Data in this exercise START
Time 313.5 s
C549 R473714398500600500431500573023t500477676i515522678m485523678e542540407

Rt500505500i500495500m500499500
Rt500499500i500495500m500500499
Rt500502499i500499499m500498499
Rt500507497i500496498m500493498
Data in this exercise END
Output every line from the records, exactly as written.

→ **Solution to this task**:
Time 313.5 s
C549 R473714398500600500431500573023t500477676i515522678m485523678e542540407

Rt500505500i500495500m500499500
Rt500499500i500495500m500500499
Rt500502499i500499499m500498499
Rt500507497i500496498m500493498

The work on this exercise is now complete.